Conventions are powerful because they allow for coordination without communication.

Consider a game with 2 agents, $A_1$ and $A_2$. Each agent can either take the action left or right, $L$ or $R$. 1 Joint actions are tuples of $A_1$’s action and $A_2$’s action. For example, if $A_1$ goes left and $A_2$ goes right, then the joint action is $(L, R)$. Also suppose that $A_1$ and $A_2$ are fully cooperative; they get the same reward. They get a reward of 0 if $(L, L)$ or $(R, R)$ occurs and a reward of 5 if $(L, R)$ or $(R, L)$ occurs.

Both agents know that the optimal joint policies are $(L, R)$ and $(R, L)$. The hard part is coordination of which joint policy to follow, so they don’t end up both accidentally picking the same action.

One way to do this is for them to communicate. It’s like when you’re playing a sport and you yell, “Got it!”, so that your teammates know that you’ll get the ball and they can focus on other things. $A_1$ can say, “I’m going left!” and then $A_2$ knows it must go right. But communication is complicated. You could run into syncronization issues, have too much noise when sending messages, or it just might not be possible in certain applications.

A simple way to ensure coordination without any communication between the two agents is to pre-establish a convention beforehand. For example, if you already know what the optimal joint policies are beforehand, the absolute easiest thing to do is to just agree to following one optimal joint policy. i.e. “Hey agents, you’re going to do $(R, L)$!”.

But generally you don’t even need to precommit to a specific policy, instead you can just precommit to a method for picking which optimal joint policy to execute. For example, you can simply agree that all agents will sort the optimal policies in lexicographic order and then pick the first one to follow.
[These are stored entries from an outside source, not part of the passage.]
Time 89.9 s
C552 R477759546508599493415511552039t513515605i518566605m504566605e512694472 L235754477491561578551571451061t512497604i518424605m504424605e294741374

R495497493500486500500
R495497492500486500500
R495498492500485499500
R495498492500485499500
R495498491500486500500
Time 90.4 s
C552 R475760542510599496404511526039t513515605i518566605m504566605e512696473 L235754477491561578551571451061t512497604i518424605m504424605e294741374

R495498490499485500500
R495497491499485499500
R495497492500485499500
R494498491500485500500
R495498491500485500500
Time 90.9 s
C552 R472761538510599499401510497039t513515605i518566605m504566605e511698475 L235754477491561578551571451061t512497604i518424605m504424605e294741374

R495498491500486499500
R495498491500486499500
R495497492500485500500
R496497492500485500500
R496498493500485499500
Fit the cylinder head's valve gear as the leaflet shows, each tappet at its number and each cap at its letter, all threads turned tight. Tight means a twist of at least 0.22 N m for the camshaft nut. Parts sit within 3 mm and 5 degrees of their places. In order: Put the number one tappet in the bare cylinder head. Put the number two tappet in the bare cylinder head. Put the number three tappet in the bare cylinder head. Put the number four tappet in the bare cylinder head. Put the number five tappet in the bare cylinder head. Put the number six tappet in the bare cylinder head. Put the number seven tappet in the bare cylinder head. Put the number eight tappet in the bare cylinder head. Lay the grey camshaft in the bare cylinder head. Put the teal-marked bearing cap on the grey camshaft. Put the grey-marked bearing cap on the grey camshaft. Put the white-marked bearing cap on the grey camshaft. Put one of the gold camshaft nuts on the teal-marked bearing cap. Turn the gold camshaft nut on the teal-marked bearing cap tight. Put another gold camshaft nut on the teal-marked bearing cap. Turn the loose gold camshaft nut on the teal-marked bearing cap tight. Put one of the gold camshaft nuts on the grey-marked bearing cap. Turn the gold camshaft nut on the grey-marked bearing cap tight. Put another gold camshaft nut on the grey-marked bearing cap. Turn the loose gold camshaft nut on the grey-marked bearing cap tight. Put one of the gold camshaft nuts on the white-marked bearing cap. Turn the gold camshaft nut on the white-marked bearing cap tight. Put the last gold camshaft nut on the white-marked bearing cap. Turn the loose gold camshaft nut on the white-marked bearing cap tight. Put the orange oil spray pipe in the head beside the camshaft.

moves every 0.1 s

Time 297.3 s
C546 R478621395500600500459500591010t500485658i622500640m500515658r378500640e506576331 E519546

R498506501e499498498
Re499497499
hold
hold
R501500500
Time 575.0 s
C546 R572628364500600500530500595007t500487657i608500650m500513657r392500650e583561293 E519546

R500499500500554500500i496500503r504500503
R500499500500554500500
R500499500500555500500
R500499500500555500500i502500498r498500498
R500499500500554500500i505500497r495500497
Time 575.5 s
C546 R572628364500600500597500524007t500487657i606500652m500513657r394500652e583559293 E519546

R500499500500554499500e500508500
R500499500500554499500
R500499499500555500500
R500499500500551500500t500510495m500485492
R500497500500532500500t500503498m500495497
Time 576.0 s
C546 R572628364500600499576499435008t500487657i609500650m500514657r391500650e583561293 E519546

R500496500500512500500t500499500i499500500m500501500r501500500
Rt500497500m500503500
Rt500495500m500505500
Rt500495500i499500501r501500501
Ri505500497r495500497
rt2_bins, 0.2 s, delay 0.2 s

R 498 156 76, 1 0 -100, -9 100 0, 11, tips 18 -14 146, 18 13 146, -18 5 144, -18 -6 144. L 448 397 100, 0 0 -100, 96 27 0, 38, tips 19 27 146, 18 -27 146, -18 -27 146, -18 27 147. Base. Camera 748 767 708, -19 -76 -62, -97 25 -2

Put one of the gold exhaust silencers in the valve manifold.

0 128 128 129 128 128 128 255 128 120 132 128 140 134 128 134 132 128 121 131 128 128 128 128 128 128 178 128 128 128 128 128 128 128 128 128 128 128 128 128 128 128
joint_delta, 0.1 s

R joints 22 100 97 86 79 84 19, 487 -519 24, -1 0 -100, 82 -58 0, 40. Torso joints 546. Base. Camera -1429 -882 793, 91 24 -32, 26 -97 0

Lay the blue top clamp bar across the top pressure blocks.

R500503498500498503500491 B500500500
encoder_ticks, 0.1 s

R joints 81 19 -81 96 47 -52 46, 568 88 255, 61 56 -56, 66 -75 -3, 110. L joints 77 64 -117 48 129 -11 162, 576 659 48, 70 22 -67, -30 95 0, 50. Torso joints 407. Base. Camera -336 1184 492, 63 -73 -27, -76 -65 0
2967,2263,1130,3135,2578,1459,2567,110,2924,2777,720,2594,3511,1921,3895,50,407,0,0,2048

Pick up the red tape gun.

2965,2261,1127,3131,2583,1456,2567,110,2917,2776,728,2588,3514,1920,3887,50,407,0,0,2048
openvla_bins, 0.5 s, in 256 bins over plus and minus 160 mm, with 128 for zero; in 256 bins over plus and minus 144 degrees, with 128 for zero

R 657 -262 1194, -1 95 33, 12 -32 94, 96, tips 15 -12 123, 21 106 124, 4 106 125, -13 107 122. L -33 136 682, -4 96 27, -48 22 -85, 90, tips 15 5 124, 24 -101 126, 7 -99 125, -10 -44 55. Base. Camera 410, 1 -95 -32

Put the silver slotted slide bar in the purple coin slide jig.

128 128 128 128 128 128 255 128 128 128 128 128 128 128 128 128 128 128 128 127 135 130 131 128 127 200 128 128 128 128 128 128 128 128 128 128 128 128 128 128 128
This really only requires two things (1) an order on the agents and (2) an order on the actions.

This contrast between communication vs conventions to solve coordination problems came up again today when I was making a quick fix to BookNLP. BookNLP is an NLP pipeline for literature and there is a part where the list of characters extracted from a story is being finalized. Now characters in a story can be referenced by multiple names, but you still only want to add each character once. I.e. Joe and Mr. Joe Garger are actually just the same person and we don’t want to double-count him.

One part of how this is ensured is by first only picking the longest name for each character (a convention!). For each name, $n$, let $s(n)$ be the set that contains $n$ split on whitespace. E.g. if $n = \text{"Mr. Joe Garger"}$, then $s(n) = \{\text{"Mr"}, \text{"Joe"}, \text{"Garger"}\}$. Now for every name $n_1$, if there is a name such that $n_2 \neq n_1$ and $s(n_1) \subseteq (n_2)$, then $n_1$ was flagged as a name to not be added.

Code below:

But the problem with the way this was written is that if a character was mentioned both as “Sakura Kinomoto” and “Kinomoto Sakura”, then she wouldn’t get added at all!

This is because $s(\text{"Sakura Kinomoto"}) = s(\text{"Kinomoto Sakura"})$, so both sets are subsets of each other and both names would get flagged. Alright, so the way to fix this is to check for when the sets are equal and only flag one of them. One way to do this would be to flag $n_1$ if $s(n_1) = s(n_2)$ and $n_2$ has already been added to the final list of names. Another way is to use a convention! Just pick the name that is first in lexicographic order to add.

Anyways, this is all nice and quaint, but the real question is where do conventions come from? There are a lot of people studying this and I think it’s super interesting.

1. This example is taken from Boutilier, Craig “Planning, Learning and Coordination in Multiagent Decision Processes”. Theoretical Aspects of Rationality and Knowledge, 1996.